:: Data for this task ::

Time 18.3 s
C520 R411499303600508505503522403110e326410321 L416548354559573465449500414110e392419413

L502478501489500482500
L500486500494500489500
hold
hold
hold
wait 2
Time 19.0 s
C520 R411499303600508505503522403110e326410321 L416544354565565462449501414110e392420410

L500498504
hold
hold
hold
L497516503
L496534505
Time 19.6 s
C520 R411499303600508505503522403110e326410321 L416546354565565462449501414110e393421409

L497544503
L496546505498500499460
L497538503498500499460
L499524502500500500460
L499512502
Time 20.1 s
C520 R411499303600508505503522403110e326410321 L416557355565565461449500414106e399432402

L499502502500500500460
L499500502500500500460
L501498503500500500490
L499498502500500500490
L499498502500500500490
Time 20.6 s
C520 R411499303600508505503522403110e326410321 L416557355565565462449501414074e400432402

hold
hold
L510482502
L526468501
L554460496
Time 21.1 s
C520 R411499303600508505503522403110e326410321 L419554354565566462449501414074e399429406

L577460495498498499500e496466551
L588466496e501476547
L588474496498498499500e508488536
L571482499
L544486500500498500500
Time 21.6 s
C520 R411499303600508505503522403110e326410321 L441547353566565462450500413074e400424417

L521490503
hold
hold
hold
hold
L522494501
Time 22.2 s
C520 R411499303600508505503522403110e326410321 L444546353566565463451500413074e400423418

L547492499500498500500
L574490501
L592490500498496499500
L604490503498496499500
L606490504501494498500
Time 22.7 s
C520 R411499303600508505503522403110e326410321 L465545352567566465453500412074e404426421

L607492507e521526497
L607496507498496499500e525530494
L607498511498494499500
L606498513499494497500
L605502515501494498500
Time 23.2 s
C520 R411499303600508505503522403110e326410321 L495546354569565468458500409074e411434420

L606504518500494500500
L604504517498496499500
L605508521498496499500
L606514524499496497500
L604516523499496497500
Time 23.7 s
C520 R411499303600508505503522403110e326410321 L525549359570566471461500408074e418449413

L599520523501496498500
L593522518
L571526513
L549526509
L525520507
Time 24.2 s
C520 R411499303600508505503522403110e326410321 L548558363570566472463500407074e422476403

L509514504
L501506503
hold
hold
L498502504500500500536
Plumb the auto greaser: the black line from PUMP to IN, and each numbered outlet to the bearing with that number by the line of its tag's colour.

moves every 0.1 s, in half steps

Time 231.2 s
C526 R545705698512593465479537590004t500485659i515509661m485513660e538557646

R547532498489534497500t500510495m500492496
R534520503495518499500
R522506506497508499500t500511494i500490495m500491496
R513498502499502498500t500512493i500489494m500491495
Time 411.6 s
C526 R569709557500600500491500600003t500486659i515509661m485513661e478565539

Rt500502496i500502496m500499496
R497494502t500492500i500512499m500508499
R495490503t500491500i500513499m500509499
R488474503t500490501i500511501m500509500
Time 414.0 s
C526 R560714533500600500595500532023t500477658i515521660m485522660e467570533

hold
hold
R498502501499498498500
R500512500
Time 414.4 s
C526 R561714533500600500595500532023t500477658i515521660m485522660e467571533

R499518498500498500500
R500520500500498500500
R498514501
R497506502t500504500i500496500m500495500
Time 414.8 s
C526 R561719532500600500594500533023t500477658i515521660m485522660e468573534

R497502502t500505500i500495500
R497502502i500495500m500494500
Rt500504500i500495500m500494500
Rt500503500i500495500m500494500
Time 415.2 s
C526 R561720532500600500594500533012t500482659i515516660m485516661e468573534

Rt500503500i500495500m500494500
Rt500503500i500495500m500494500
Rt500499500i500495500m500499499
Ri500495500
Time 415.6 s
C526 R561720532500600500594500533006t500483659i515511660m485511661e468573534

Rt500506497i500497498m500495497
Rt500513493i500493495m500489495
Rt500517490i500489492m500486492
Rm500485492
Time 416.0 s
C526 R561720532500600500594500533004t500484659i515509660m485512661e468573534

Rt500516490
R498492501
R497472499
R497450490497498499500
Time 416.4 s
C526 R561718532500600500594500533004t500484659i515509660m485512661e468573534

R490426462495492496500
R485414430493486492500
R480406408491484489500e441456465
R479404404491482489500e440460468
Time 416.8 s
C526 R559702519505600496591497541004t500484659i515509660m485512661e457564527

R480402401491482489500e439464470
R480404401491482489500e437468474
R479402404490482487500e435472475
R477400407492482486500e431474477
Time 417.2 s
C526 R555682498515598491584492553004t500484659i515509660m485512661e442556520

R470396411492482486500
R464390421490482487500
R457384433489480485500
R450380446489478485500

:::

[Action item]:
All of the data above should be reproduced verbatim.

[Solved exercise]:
Time 18.3 s
C520 R411499303600508505503522403110e326410321 L416548354559573465449500414110e392419413

L502478501489500482500
L500486500494500489500
hold
hold
hold
wait 2
Time 19.0 s
C520 R411499303600508505503522403110e326410321 L416544354565565462449501414110e392420410

L500498504
hold
hold
hold
L497516503
L496534505
Time 19.6 s
C520 R411499303600508505503522403110e326410321 L416546354565565462449501414110e393421409

L497544503
L496546505498500499460
L497538503498500499460
L499524502500500500460
L499512502
Time 20.1 s
C520 R411499303600508505503522403110e326410321 L416557355565565461449500414106e399432402

L499502502500500500460
L499500502500500500460
L501498503500500500490
L499498502500500500490
L499498502500500500490
Time 20.6 s
C520 R411499303600508505503522403110e326410321 L416557355565565462449501414074e400432402

hold
hold
L510482502
L526468501
L554460496
Time 21.1 s
C520 R411499303600508505503522403110e326410321 L419554354565566462449501414074e399429406

L577460495498498499500e496466551
L588466496e501476547
L588474496498498499500e508488536
L571482499
L544486500500498500500
Time 21.6 s
C520 R411499303600508505503522403110e326410321 L441547353566565462450500413074e400424417

L521490503
hold
hold
hold
hold
L522494501
Time 22.2 s
C520 R411499303600508505503522403110e326410321 L444546353566565463451500413074e400423418

L547492499500498500500
L574490501
L592490500498496499500
L604490503498496499500
L606490504501494498500
Time 22.7 s
C520 R411499303600508505503522403110e326410321 L465545352567566465453500412074e404426421

L607492507e521526497
L607496507498496499500e525530494
L607498511498494499500
L606498513499494497500
L605502515501494498500
Time 23.2 s
C520 R411499303600508505503522403110e326410321 L495546354569565468458500409074e411434420

L606504518500494500500
L604504517498496499500
L605508521498496499500
L606514524499496497500
L604516523499496497500
Time 23.7 s
C520 R411499303600508505503522403110e326410321 L525549359570566471461500408074e418449413

L599520523501496498500
L593522518
L571526513
L549526509
L525520507
Time 24.2 s
C520 R411499303600508505503522403110e326410321 L548558363570566472463500407074e422476403

L509514504
L501506503
hold
hold
L498502504500500500536
Plumb the auto greaser: the black line from PUMP to IN, and each numbered outlet to the bearing with that number by the line of its tag's colour.

moves every 0.1 s, in half steps

Time 231.2 s
C526 R545705698512593465479537590004t500485659i515509661m485513660e538557646

R547532498489534497500t500510495m500492496
R534520503495518499500
R522506506497508499500t500511494i500490495m500491496
R513498502499502498500t500512493i500489494m500491495
Time 411.6 s
C526 R569709557500600500491500600003t500486659i515509661m485513661e478565539

Rt500502496i500502496m500499496
R497494502t500492500i500512499m500508499
R495490503t500491500i500513499m500509499
R488474503t500490501i500511501m500509500
Time 414.0 s
C526 R560714533500600500595500532023t500477658i515521660m485522660e467570533

hold
hold
R498502501499498498500
R500512500
Time 414.4 s
C526 R561714533500600500595500532023t500477658i515521660m485522660e467571533

R499518498500498500500
R500520500500498500500
R498514501
R497506502t500504500i500496500m500495500
Time 414.8 s
C526 R561719532500600500594500533023t500477658i515521660m485522660e468573534

R497502502t500505500i500495500
R497502502i500495500m500494500
Rt500504500i500495500m500494500
Rt500503500i500495500m500494500
Time 415.2 s
C526 R561720532500600500594500533012t500482659i515516660m485516661e468573534

Rt500503500i500495500m500494500
Rt500503500i500495500m500494500
Rt500499500i500495500m500499499
Ri500495500
Time 415.6 s
C526 R561720532500600500594500533006t500483659i515511660m485511661e468573534

Rt500506497i500497498m500495497
Rt500513493i500493495m500489495
Rt500517490i500489492m500486492
Rm500485492
Time 416.0 s
C526 R561720532500600500594500533004t500484659i515509660m485512661e468573534

Rt500516490
R498492501
R497472499
R497450490497498499500
Time 416.4 s
C526 R561718532500600500594500533004t500484659i515509660m485512661e468573534

R490426462495492496500
R485414430493486492500
R480406408491484489500e441456465
R479404404491482489500e440460468
Time 416.8 s
C526 R559702519505600496591497541004t500484659i515509660m485512661e457564527

R480402401491482489500e439464470
R480404401491482489500e437468474
R479402404490482487500e435472475
R477400407492482486500e431474477
Time 417.2 s
C526 R555682498515598491584492553004t500484659i515509660m485512661e442556520

R470396411492482486500
R464390421490482487500
R457384433489480485500
R450380446489478485500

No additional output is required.